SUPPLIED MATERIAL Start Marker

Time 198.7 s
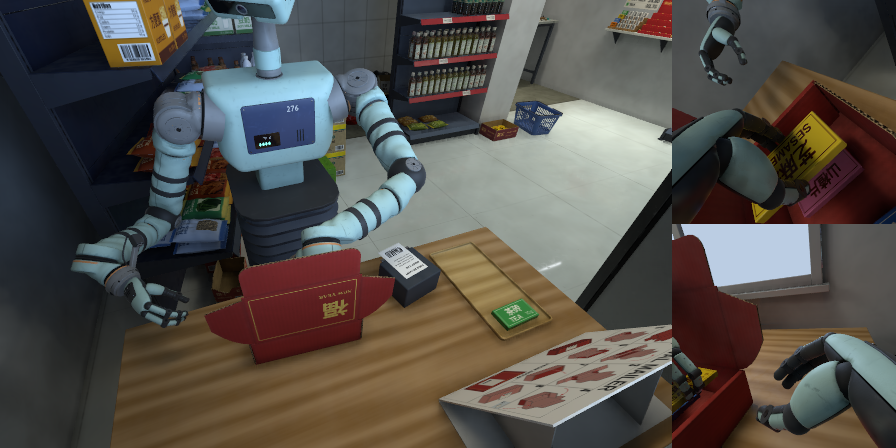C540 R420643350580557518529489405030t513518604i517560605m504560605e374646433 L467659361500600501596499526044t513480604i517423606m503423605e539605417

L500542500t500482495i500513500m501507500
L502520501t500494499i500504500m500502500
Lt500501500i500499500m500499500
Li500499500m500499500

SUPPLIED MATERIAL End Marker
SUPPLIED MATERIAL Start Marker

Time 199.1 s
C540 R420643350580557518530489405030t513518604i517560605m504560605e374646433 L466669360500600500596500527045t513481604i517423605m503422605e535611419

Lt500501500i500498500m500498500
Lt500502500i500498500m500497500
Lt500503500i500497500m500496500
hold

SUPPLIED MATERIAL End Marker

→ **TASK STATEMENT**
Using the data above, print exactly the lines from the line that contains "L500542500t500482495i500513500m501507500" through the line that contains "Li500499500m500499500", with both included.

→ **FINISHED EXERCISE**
L500542500t500482495i500513500m501507500
L502520501t500494499i500504500m500502500
Lt500501500i500499500m500499500
Li500499500m500499500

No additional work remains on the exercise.